Ayah meninggal dunia di usia relatif muda dalam usia 42 tahun, dua hari setelah membawa si bungsu kami ke gereja menerima baptisan kudus. Ketika itu aku yang sulung dari lima bersaudara masih kelas satu SMP.
Masih kuingat betul, di hari pertama ada kesempatan, kami anak-anaknya diajak oleh ibu ke kuburan ayah. Sebelum pulang ibu berdoa, “Bapa di surga, Engkaulah yang menjadi bapa anak-anakku, peliharalah kami bersama.”  Inilah kata-kata doa ibu yang sangat terkesan dan tertanam di sanubariku. Kami pulang dengan hati lega, percaya Tuhan akan jaga kami. Itulah peganganku seterusnya sampai hari ini. Terima kasih, Tuhan. Jawaban-Nya atau penegasan-Nya adalah nas sidi dan nas pamberkatan nikah tersebut di atas:
Bersukacitalah, bersukacitalah senantiasa,
senantiasa dalam Tuhan, bersukacitalah.
Tinggal di dalam Tuhan dan Tuhan di dalam aku,
aku berbuah banyak, bersukacitalah dalam Tuhan.

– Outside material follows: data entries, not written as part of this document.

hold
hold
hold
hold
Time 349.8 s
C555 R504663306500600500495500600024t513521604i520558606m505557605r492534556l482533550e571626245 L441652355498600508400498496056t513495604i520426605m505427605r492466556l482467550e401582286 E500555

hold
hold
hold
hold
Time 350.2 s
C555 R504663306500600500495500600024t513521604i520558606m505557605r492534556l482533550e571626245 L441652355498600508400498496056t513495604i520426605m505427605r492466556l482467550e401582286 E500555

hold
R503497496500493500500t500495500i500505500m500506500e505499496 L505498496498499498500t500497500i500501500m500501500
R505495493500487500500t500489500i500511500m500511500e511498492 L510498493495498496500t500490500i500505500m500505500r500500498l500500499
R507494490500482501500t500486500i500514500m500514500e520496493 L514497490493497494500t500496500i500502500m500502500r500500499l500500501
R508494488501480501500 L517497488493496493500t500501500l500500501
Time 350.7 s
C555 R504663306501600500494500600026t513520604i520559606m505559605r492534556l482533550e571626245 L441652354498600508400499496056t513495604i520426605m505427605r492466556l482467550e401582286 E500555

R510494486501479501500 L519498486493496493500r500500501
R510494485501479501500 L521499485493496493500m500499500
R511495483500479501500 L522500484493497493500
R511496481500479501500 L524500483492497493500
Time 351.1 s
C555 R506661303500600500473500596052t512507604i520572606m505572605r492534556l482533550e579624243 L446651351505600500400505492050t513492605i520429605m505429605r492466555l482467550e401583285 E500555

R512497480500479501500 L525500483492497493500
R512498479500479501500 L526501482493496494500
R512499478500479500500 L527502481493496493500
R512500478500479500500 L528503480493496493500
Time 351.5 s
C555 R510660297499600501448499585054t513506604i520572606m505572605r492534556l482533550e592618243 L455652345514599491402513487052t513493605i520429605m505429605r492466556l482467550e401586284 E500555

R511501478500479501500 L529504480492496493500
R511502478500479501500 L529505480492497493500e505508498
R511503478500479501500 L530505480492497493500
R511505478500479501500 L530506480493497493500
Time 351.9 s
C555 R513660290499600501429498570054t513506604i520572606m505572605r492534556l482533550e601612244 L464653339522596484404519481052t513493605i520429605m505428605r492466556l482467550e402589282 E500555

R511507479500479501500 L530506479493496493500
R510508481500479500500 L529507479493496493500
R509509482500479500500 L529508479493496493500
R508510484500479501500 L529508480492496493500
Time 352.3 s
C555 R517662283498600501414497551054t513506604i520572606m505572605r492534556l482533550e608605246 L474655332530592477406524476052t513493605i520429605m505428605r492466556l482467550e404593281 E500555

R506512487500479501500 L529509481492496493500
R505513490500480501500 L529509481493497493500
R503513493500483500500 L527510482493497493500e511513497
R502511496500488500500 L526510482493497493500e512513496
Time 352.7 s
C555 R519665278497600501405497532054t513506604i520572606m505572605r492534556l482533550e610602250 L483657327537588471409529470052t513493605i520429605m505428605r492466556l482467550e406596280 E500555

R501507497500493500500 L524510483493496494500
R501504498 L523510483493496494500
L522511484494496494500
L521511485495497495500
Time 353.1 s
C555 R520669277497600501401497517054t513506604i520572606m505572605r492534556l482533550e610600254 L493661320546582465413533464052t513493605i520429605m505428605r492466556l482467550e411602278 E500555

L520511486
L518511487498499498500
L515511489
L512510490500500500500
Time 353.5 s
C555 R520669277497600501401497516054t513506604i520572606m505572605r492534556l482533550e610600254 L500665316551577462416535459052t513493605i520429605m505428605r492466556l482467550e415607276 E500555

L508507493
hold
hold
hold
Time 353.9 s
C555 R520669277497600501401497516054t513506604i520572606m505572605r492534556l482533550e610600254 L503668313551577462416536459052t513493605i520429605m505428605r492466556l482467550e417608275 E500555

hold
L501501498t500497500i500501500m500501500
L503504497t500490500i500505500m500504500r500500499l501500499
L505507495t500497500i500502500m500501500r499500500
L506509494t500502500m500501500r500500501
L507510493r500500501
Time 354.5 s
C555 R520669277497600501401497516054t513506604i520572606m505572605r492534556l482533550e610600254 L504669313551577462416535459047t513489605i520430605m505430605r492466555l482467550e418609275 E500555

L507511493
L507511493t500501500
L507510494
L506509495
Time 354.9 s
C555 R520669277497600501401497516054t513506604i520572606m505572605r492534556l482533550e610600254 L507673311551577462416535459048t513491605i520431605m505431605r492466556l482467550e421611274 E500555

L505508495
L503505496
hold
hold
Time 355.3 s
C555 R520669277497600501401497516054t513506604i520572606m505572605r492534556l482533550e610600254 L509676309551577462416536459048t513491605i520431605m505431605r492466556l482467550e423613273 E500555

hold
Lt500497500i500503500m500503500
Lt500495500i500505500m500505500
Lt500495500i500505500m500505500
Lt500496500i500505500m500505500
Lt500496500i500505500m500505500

(saduran Fil 4:4; Yoh 15:4).
Ibuku tammatan sekolah guru, yaitu Kweekschool Salatiga. Seingatku di masa kanak-kanakku ia tidak lagi mengajar di sekolah. Setelah ayah meninggal ia mulai lagi mengajar. Tidak lama kemudian ia berhenti lalu mulai berdagang, yaitu berdagang batik. Dibelinya dari Pajak Ikan
Lama di belakang Kesawan, Medan, lalu menjualnya secara mencicil dua atau tiga cicilan, mula-mula kepada kawan-kawannya. Demikian ia menekuninya sampai ia mempunyai kiosk sendiri di Pusat Pasar di Medan, sedangkan batiknya dibeli dan dipesan langsung dari langganannya di Pekalongan. Dengan usaha dagangnya ini ia bisa menghidupi keluarga dan menyekolahkan kami semua sampai tamat di perguruan tinggi. Demikianlah ketekunannya sebagai orangtua tunggal memelihara dan membina keluarganya. Bapa di surga adalah bapa kami!
Beberapa waktu yang lalu kutemukan pula fotocopy surat wasiat nenekku, Ompu ni Irwan, ibu dari ibuku, yang ditulistangan sendiri di atas kertas bermeterai Rp 25, meterai RI tahun 1976. Ternyata dalam wasiatnya tersebut nenek mewasiatkan bagaimana penerapannya supaya senantiasa bersukacita dalam Tuhan, yaitu: “Hamu sude dakdanakku na huhaholongi, au inangmunu Ompu ni Irwan madung dialap Tuhanta na basa i au tulambungna, porsaja do au dihata ni Tuhanta dilambung nia do au dihasonangan na di banua gindjang i, hata sipaingotku dihamu sude dakdanakku dibagasan dame na sian Tuhantai ma hamu tontong, sai marsihaholongan ma hamu, ulang adong dihamu parsalisian sanga aha, tontongma tiop hamu hata na sian Tuhanta i, sai marsihaholongan ma hamu, ima tandana siseanku hamu ninna Tuhanta do mandokkon hita, sisean ni Tuhanta do hita sude, . . .” (masih dengan ejaan lama!). Yaitu, tetaplah dalam damai Tuhan kita, saling mengasihi, hidup rukun tanpa ada perselisihan apapun, tetap berpegang pada Firman Tuhan, saling mengasihi tandanya kamu murid Tuhan, semua kita adalah murid Tuhan.
Jadi, sadar atau tidak sadar, pengajaran orang tuaku tersebut ternyata telah membentuk hidupku sedemikian rupa sehingga tidak merasa kekurangan apapun, senatiasa bersyukur apapun yang kuterima, termasuk menjadi semi-invalid karena strook, masih bisa melayani Tuhan dan sesama. Amen.